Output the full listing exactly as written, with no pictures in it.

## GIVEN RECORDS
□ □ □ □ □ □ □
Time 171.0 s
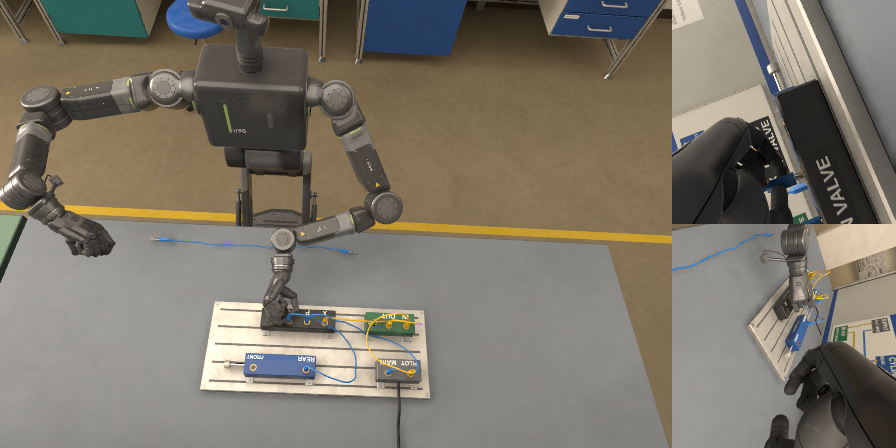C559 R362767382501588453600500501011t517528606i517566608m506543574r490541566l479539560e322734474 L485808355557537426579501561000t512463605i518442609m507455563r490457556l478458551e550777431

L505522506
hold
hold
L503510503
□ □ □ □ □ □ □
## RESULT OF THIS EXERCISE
Time 171.0 s
C559 R362767382501588453600500501011t517528606i517566608m506543574r490541566l479539560e322734474 L485808355557537426579501561000t512463605i518442609m507455563r490457556l478458551e550777431

L505522506
hold
hold
L503510503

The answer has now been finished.